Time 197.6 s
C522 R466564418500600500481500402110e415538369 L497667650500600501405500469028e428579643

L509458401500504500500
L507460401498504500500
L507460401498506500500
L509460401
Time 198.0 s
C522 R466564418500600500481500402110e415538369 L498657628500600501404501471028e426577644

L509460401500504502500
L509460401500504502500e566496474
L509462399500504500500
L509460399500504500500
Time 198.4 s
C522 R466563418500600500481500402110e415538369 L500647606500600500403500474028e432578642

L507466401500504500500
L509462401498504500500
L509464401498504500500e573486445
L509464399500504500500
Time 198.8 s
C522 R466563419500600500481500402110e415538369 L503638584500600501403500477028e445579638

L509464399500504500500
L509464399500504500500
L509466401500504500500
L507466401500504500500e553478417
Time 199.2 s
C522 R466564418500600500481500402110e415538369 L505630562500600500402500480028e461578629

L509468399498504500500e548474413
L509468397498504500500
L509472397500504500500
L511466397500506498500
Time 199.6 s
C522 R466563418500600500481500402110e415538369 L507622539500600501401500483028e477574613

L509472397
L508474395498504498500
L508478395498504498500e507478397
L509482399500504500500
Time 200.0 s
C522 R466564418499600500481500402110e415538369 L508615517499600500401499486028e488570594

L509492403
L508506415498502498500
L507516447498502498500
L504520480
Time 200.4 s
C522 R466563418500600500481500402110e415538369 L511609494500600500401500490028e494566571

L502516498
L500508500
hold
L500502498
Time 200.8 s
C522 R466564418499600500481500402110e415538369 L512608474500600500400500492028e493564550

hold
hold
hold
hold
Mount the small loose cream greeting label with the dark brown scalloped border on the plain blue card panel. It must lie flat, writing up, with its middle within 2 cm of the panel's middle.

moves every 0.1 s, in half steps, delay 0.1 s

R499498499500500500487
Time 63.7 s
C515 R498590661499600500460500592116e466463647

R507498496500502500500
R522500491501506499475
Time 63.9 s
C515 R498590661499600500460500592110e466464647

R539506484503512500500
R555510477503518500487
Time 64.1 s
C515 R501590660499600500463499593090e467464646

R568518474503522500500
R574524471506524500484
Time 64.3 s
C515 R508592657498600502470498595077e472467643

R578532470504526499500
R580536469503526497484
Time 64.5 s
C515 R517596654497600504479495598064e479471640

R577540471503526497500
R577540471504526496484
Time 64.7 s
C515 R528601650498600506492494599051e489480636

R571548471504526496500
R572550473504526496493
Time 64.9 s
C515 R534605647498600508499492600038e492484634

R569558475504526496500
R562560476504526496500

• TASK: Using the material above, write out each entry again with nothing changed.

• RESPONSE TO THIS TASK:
Time 197.6 s
C522 R466564418500600500481500402110e415538369 L497667650500600501405500469028e428579643

L509458401500504500500
L507460401498504500500
L507460401498506500500
L509460401
Time 198.0 s
C522 R466564418500600500481500402110e415538369 L498657628500600501404501471028e426577644

L509460401500504502500
L509460401500504502500e566496474
L509462399500504500500
L509460399500504500500
Time 198.4 s
C522 R466563418500600500481500402110e415538369 L500647606500600500403500474028e432578642

L507466401500504500500
L509462401498504500500
L509464401498504500500e573486445
L509464399500504500500
Time 198.8 s
C522 R466563419500600500481500402110e415538369 L503638584500600501403500477028e445579638

L509464399500504500500
L509464399500504500500
L509466401500504500500
L507466401500504500500e553478417
Time 199.2 s
C522 R466564418500600500481500402110e415538369 L505630562500600500402500480028e461578629

L509468399498504500500e548474413
L509468397498504500500
L509472397500504500500
L511466397500506498500
Time 199.6 s
C522 R466563418500600500481500402110e415538369 L507622539500600501401500483028e477574613

L509472397
L508474395498504498500
L508478395498504498500e507478397
L509482399500504500500
Time 200.0 s
C522 R466564418499600500481500402110e415538369 L508615517499600500401499486028e488570594

L509492403
L508506415498502498500
L507516447498502498500
L504520480
Time 200.4 s
C522 R466563418500600500481500402110e415538369 L511609494500600500401500490028e494566571

L502516498
L500508500
hold
L500502498
Time 200.8 s
C522 R466564418499600500481500402110e415538369 L512608474500600500400500492028e493564550

hold
hold
hold
hold
Mount the small loose cream greeting label with the dark brown scalloped border on the plain blue card panel. It must lie flat, writing up, with its middle within 2 cm of the panel's middle.

moves every 0.1 s, in half steps, delay 0.1 s

R499498499500500500487
Time 63.7 s
C515 R498590661499600500460500592116e466463647

R507498496500502500500
R522500491501506499475
Time 63.9 s
C515 R498590661499600500460500592110e466464647

R539506484503512500500
R555510477503518500487
Time 64.1 s
C515 R501590660499600500463499593090e467464646

R568518474503522500500
R574524471506524500484
Time 64.3 s
C515 R508592657498600502470498595077e472467643

R578532470504526499500
R580536469503526497484
Time 64.5 s
C515 R517596654497600504479495598064e479471640

R577540471503526497500
R577540471504526496484
Time 64.7 s
C515 R528601650498600506492494599051e489480636

R571548471504526496500
R572550473504526496493
Time 64.9 s
C515 R534605647498600508499492600038e492484634

R569558475504526496500
R562560476504526496500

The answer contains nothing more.